I love how some turn of phrase can capture your whole attention and take you down and back on paths that had been forgotten or pushed deep into your psyche. I can remember times and conversations that we have had over the years which have shaped the way I think or view life, both physical and spiritual. I, if you know me well, know that I can be very convinced of my “rightness”. I will cling to that raft of “rightness” lest I am overturned and found wanting for intelligence or correct perspective.

But my wife has that ability to flip my lifeboat and dunk me into the waters of reality, then throws me a lifeline, which is secured to her perspective, maturity and stableness. She has that ability to see though me and discern between the crap and the truth. And all the time she is still loving me, in spite of my grandiose style and verbose manner.

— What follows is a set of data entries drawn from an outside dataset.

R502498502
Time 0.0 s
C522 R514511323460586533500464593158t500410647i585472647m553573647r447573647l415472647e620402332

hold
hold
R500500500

“She has her fingerprints all over my brain.”

I recently listened to a podcast where the idea was discussed that marriage is part of the salvation process. Not that any work other that Christ’s death saves me but rather that salvation is a lifelong process. Earthly marriage is a type and shadow of what we can expect when we are united together in Christ. Should it not be a joyous union of heart, mind and soul? 1 Corinthians 7:16 states, ”For how will you know, O wife, whether you will save your husband? Or how do you know, O husband whether you will save your wife?” The implication is that she is part of the process in helping me to understand what my union with the Holy Trinity will be like.

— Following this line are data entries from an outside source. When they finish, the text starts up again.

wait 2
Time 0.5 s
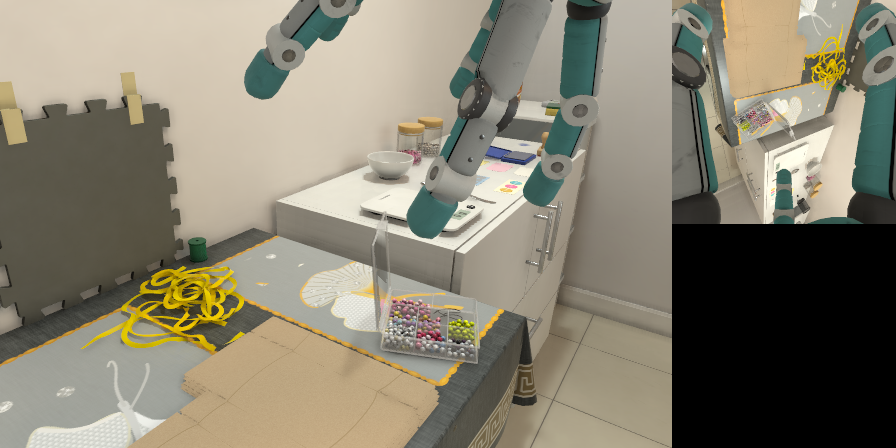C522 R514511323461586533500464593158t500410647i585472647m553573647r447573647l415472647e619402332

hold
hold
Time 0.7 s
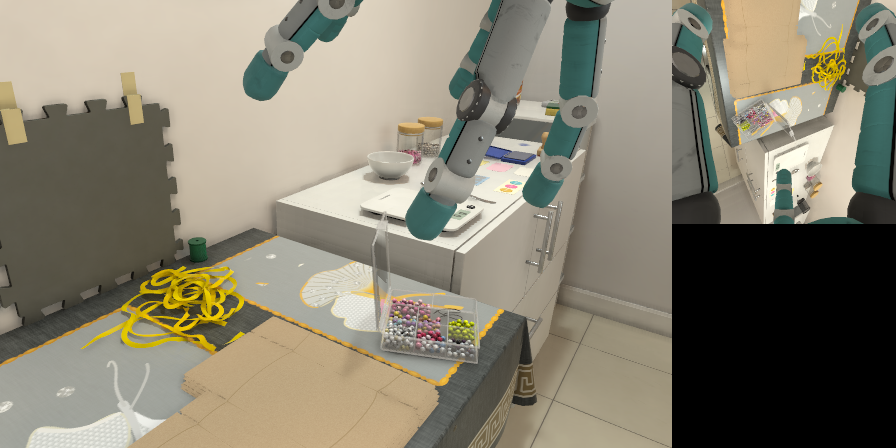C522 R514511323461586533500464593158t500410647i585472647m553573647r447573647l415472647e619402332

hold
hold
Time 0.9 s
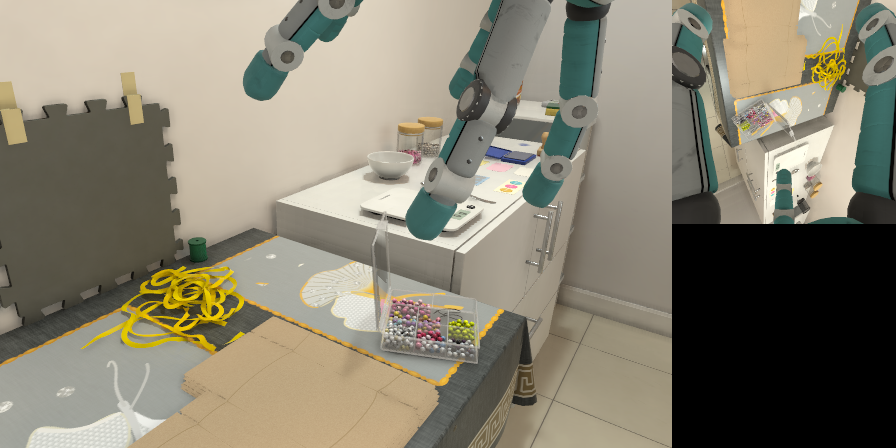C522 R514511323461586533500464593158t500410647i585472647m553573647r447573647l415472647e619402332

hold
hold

None of us come to salvation by ourselves. There is always someone else there who leads or speaks or models Christ and thus we are drawn. It is in the community of believers that we work out the process of salvation.

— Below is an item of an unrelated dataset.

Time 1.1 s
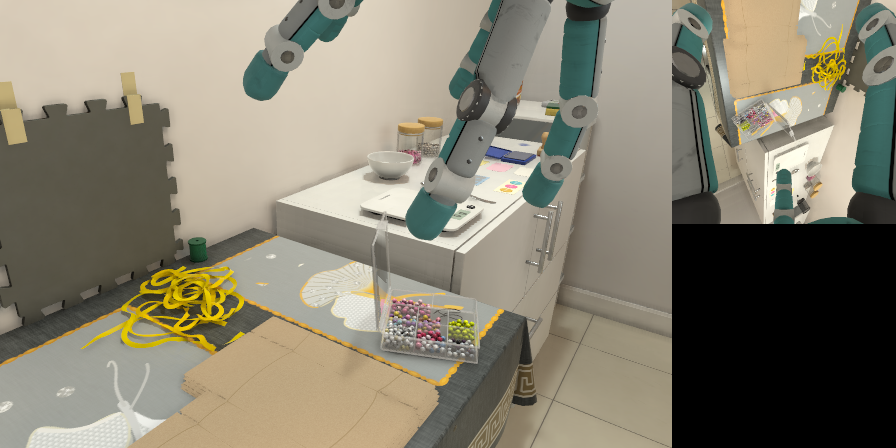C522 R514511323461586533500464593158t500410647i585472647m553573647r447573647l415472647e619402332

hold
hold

I believe that my marriage to Deborah is part of the process of me “working out my salvation with fear and trembling”. My wife is part of that process which removes the stain of “me” and slowly helps me change into the image of God. We are all created in the image of God, thus we are “icons” or images of God. But sin and evil tarnish us. And by my wife being in my life, she is a part of the process where I am being restored into a beautiful, perfectly spotless icon of God.

Be ye therefore perfect, even as I am perfect.” Matthew 5:48

It is a process that I do not believe will be completed on this earth but is designed to prepare me for the eternal presence of God. He is coming back for a spotless bride.

I still have some cleaning up to do (with my wife’s help).

Still being fingerprinted after all these years!
Traveler

2 comments:

Barb Meyer said...

bg

Barb Meyer said...

Jeff, it is so funny that you are writing about this NOW. I have been having discussions with my daughter ~ you know her: Beth the Brilliant. We were having a discussion because she heard someone say, "It is not Kingdom for men and women to think they should be equal." She about came out of her skin. Her point: Different: ABSOLUTELY. But Scripture says in Christ there is neither slave nor free, Greek nor Jew, male nor female. They are equal! We began discussing Genesis 1:27 "So God created man (ADAM) in his own image, in the image of God he created him(ADAM), male and female he created them(ADAM)." So really we are not in any way complete -- we are only half of what God wants us to be, we are only half of the image of God, if you will, unless as couples we really are one. MALE and FEMALE -- if you will MALE plus FEMALE make us "man" or the ADAM God created. So all the stuff you referenced re:marriage and completion of salvation. I think you are totally RIGHT. Would LOVE LOVE LOVE to chat with you about all this. Jeff I am sure Deborah would write a corresponding blog -- your fingerprints all over her brain and her heart, and her spirit too. I LOVE THIS BLOG.